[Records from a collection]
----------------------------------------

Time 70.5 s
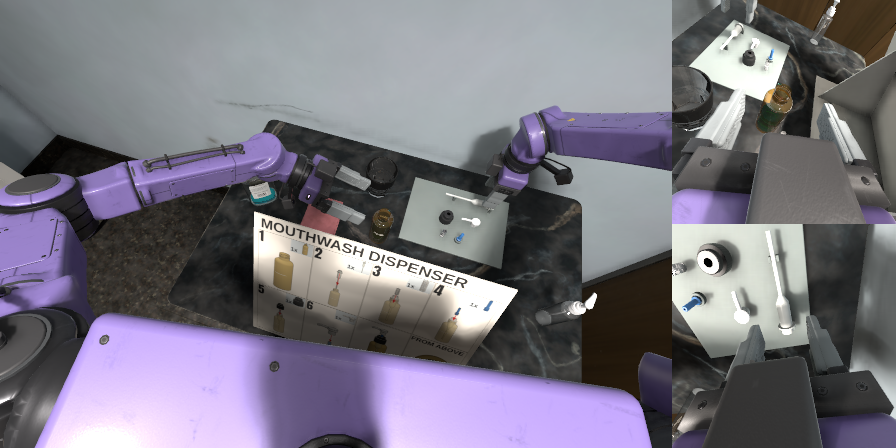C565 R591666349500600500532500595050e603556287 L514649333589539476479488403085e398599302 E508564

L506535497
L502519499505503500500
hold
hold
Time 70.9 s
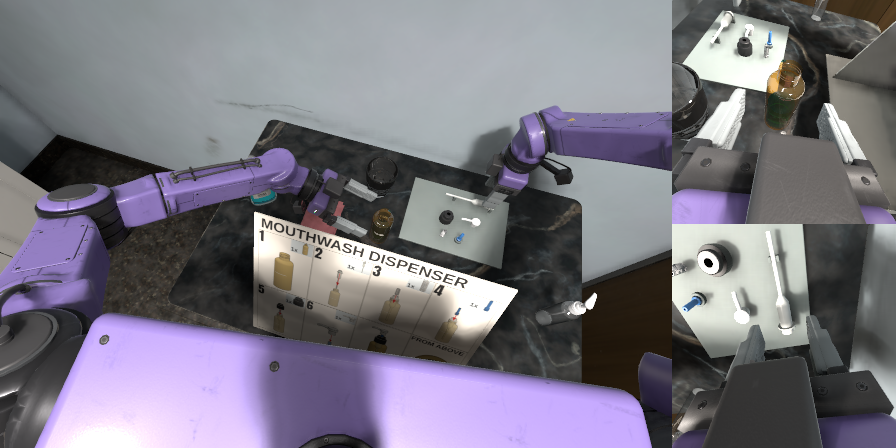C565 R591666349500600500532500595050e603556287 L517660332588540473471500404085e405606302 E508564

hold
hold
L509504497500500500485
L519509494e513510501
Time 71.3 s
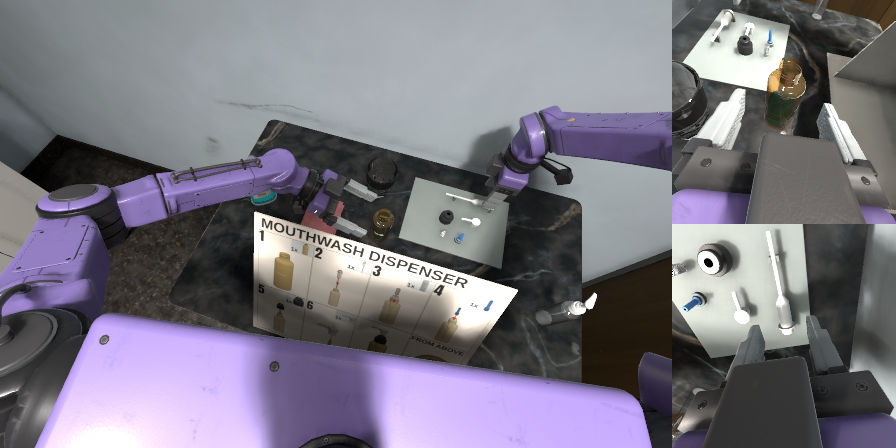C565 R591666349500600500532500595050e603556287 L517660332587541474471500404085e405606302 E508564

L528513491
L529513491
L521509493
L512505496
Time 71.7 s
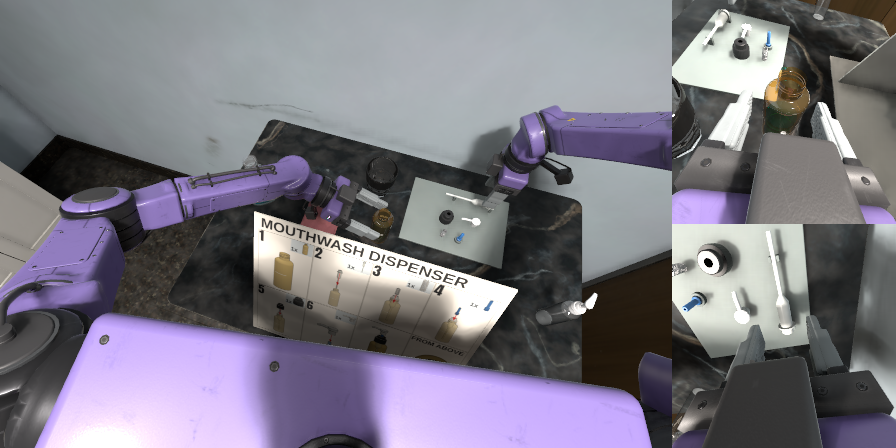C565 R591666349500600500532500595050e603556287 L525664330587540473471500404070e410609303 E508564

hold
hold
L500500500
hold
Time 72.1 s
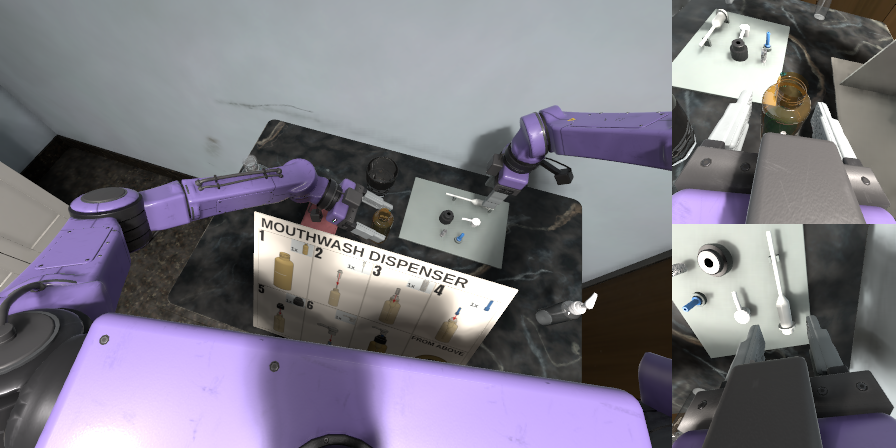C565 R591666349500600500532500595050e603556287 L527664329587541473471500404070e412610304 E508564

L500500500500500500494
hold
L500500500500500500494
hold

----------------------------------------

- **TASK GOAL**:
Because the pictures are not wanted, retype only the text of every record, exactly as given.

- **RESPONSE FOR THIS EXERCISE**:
Time 70.5 s
C565 R591666349500600500532500595050e603556287 L514649333589539476479488403085e398599302 E508564

L506535497
L502519499505503500500
hold
hold
Time 70.9 s
C565 R591666349500600500532500595050e603556287 L517660332588540473471500404085e405606302 E508564

hold
hold
L509504497500500500485
L519509494e513510501
Time 71.3 s
C565 R591666349500600500532500595050e603556287 L517660332587541474471500404085e405606302 E508564

L528513491
L529513491
L521509493
L512505496
Time 71.7 s
C565 R591666349500600500532500595050e603556287 L525664330587540473471500404070e410609303 E508564

hold
hold
L500500500
hold
Time 72.1 s
C565 R591666349500600500532500595050e603556287 L527664329587541473471500404070e412610304 E508564

L500500500500500500494
hold
L500500500500500500494
hold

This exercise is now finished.